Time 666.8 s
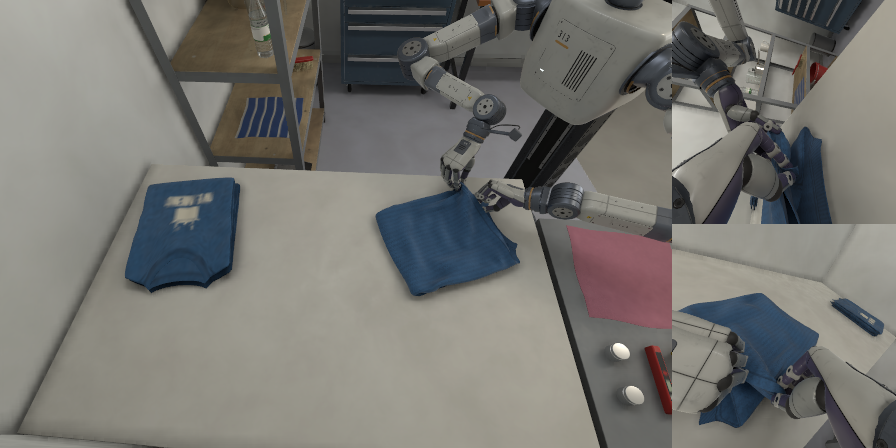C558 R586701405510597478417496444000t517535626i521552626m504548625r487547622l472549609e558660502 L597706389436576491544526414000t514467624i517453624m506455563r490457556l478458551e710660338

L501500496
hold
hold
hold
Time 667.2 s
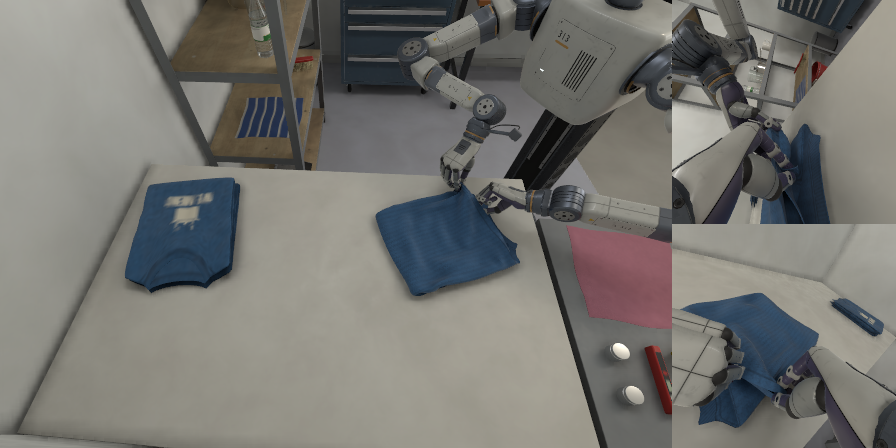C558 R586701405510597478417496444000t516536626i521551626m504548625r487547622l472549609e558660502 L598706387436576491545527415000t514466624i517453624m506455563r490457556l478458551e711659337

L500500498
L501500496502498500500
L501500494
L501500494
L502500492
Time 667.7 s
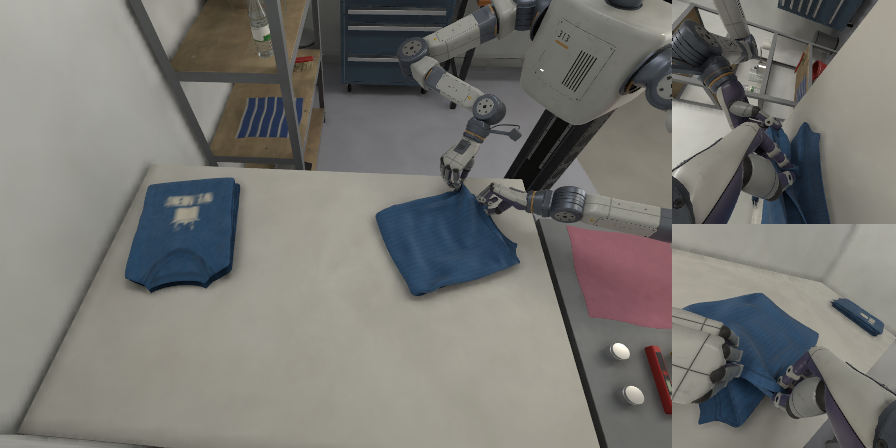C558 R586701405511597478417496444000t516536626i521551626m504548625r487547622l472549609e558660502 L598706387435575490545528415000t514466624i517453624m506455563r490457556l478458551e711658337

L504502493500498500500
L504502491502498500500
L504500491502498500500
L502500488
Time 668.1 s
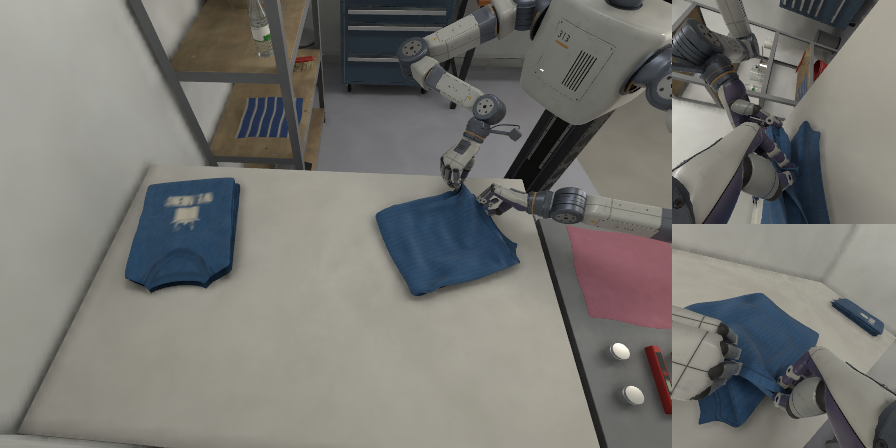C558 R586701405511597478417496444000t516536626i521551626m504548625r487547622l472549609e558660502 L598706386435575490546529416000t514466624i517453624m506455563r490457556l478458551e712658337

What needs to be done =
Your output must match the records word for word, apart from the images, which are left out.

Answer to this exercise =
Time 666.8 s
C558 R586701405510597478417496444000t517535626i521552626m504548625r487547622l472549609e558660502 L597706389436576491544526414000t514467624i517453624m506455563r490457556l478458551e710660338

L501500496
hold
hold
hold
Time 667.2 s
C558 R586701405510597478417496444000t516536626i521551626m504548625r487547622l472549609e558660502 L598706387436576491545527415000t514466624i517453624m506455563r490457556l478458551e711659337

L500500498
L501500496502498500500
L501500494
L501500494
L502500492
Time 667.7 s
C558 R586701405511597478417496444000t516536626i521551626m504548625r487547622l472549609e558660502 L598706387435575490545528415000t514466624i517453624m506455563r490457556l478458551e711658337

L504502493500498500500
L504502491502498500500
L504500491502498500500
L502500488
Time 668.1 s
C558 R586701405511597478417496444000t516536626i521551626m504548625r487547622l472549609e558660502 L598706386435575490546529416000t514466624i517453624m506455563r490457556l478458551e712658337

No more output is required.